Summary: If you need to get the best possible insights from text data as quickly and as cheaply as possible, choose an off-the-shelf text analytics/NLP system (in the cloud or on-premise depending on your needs).

Related article: Cloud or On-Premise for Data Analytics?

Now, let’s explore this in more depth.

What is a “Build or Buy” Question?

[Build or Buy - Car.png]A build or buy question is a choice of whether to build your own version of something, or buy a pre-built (“off-the-shelf”) solution from another company.

You and I are faced with a lot of build or buy questions every week. The decisions we make each time depend on the details of each circumstance. But there are some common threads we can follow.

For example, a while back, I decided to build my own computer.

I did some research, went shopping, and then did some more Googling to figure out how to put the parts together.

It was a lot of fun (partly because I’m a huge electronics geek). But am I writing this article from that computer?

No. I’m on my store-bought Macbook. 

Because when I need to get work done, I can’t wait until I’ve figured out how to troubleshoot the blue screen of death or whatever other issue is currently plaguing my cobbled-together machine.

Now, if I were only interested in how computers are built, or if I wanted to become a computer repair technician, it may be worth my time to fix the computer I built myself.

But when I get to work, my goal isn’t to learn how to become a computer repairman; it’s to open a Word file and get to work writing this article. For that, I need a computer that just works.

Alternatively, think about building (or fixing up) versus buying a car.

Sure, it might be fun to build my own internal combustion engine from scratch. But I need to get to the grocery store today.

In fact, the same basic logic applies to most “build or buy” questions. Which brings us to your choice to build or buy for text analytics.

The Barebones Basics of Text Analytics

Much like a car, any text analytics system worth its salt involves a huge number of complex moving parts. When you buy an off-the-shelf solution, a lot of these are hidden (unless you go rooting around the engine bay).

But if you’re going to build a text analytics system from scratch, you have to account for all of them. Here are the 7 basic functions of text analytics:

  1. Language Identification
  2. Tokenization
  3. Sentence Breaking
  4. Part of Speech Tagging
  5. Chunking
  6. Syntax Parsing
  7. Sentence Chaining

Each of these serves a vital role in accomplishing larger natural language processing features:

  • Sentiment analysis
  • Named entity recognition
  • Categorization (topics and themes)
  • Intention extraction
  • Summarization

Here’s a simplified view of the text analytics/NLP feature stack at Lexalytics (we’re actually at 25 languages now):

Fig. 1 – Lexalytics’ text analytics technology and NLP feature stack, showing the layers of processing each text document goes through to be transformed into structured data.

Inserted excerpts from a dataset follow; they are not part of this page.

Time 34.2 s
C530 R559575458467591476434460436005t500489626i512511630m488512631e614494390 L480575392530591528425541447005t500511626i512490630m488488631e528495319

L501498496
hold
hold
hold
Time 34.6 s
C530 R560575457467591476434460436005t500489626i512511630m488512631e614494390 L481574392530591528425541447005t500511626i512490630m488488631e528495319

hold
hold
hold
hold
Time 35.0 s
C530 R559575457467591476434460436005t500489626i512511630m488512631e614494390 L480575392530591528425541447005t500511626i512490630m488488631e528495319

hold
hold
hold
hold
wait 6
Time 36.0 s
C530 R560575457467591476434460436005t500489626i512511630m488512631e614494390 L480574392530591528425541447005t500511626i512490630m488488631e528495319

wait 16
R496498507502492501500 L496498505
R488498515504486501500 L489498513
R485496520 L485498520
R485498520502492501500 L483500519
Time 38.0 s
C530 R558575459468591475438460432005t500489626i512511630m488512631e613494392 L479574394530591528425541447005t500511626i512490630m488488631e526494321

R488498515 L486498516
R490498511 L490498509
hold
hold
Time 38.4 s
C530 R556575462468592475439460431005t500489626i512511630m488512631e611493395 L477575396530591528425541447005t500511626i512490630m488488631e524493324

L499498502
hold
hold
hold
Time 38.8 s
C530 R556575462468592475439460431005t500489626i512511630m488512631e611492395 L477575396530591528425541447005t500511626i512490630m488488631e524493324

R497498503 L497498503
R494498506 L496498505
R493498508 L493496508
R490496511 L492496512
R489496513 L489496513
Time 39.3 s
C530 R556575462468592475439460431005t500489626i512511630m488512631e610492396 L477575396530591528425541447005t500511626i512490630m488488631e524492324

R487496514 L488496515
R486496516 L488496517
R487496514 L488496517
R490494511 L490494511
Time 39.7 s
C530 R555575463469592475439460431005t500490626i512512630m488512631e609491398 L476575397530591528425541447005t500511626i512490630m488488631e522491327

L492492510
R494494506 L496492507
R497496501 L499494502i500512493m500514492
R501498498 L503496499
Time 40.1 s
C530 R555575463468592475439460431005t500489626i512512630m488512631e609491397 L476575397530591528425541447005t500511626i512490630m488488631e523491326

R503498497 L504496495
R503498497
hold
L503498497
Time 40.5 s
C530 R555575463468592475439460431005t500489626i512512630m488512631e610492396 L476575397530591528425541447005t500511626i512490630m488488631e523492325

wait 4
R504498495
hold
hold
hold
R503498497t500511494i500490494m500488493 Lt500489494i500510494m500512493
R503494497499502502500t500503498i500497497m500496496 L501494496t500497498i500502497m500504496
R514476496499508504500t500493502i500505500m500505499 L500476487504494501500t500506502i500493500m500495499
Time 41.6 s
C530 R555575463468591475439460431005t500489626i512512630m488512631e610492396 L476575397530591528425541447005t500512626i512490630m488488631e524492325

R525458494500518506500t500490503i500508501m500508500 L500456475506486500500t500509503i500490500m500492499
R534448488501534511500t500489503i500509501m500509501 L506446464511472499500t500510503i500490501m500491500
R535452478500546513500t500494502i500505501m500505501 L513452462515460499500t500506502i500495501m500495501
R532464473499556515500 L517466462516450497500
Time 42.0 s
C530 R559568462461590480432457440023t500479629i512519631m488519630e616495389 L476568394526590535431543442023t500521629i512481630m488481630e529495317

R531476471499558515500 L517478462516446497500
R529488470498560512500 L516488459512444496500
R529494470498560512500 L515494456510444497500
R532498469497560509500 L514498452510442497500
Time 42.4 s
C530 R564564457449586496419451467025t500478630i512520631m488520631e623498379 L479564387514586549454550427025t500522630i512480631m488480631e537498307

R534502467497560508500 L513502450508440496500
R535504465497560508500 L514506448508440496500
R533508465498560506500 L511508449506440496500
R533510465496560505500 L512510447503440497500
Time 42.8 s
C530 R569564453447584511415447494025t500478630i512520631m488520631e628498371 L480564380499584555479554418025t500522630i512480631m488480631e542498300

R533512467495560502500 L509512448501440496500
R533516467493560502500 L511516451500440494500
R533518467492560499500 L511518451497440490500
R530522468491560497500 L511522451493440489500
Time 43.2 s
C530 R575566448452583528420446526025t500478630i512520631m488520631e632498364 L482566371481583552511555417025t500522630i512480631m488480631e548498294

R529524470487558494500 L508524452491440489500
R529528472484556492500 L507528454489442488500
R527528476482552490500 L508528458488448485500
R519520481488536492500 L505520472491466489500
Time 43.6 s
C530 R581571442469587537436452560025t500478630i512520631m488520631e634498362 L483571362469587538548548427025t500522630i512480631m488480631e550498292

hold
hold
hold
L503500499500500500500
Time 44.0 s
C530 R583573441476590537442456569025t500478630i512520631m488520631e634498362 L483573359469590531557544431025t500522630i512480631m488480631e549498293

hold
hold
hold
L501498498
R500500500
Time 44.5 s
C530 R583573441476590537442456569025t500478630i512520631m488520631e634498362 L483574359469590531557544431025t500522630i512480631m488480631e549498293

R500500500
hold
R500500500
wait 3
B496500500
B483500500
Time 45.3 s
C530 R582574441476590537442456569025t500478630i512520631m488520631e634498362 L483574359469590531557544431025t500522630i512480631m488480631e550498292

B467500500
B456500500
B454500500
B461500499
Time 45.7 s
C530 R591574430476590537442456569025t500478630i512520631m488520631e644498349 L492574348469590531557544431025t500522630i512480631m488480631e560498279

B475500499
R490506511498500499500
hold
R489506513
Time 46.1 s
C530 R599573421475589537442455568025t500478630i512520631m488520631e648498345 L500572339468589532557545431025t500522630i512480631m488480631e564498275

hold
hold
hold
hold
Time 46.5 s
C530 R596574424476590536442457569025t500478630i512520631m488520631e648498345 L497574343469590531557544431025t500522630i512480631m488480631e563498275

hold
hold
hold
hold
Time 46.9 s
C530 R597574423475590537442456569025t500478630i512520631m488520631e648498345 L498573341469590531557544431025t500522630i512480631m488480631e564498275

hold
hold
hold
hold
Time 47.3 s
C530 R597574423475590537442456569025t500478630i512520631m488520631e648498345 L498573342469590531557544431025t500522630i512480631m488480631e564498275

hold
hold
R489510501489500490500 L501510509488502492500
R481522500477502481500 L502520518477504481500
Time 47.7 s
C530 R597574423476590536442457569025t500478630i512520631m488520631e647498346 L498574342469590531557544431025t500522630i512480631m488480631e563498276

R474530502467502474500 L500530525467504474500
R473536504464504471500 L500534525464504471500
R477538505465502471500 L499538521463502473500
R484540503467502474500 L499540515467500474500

All this, and we haven’t even begun to discuss the role of machine learning in natural language processing.

Language detection, Part of Speech tagging, and named entity recognition all require machine learning models to achieve reasonable accuracy. Each model must be trained on a data set consisting of tens of thousands of hand-tagged documents.

Now, if you want to analyze more than one language? Every new language will require its own trained model. And you’ll have to keep updating them as people start using words in new and weird ways.

Point is, text analytics is a complicated beast. But let’s try to simplify.

The Cost of Building a Basic Sentiment Analysis System

If you’re satisfied with a barebones tool, it’s not that difficult to configure a basic rules-based sentiment analysis system.

(What is rules-based sentiment analysis?)

In fact, if you buy a pre-tagged sentiment library and ignore some of the more complex text analytics functions, it’ll go pretty quickly.

But no matter what, it’ll take you at least 12 to 18 weeks just to generate a basic document sentiment score.

To make matters worse, it turns out that purely rules-based sentiment analysis has a lot of drawbacks.

For one, sentiment scores can be extremely misleading when taken out of context. Which means that a basic document-level sentiment score is a dangerous beast.

(And let’s be honest: your amateur rules-based system is going to break almost as soon as you hit “go”.)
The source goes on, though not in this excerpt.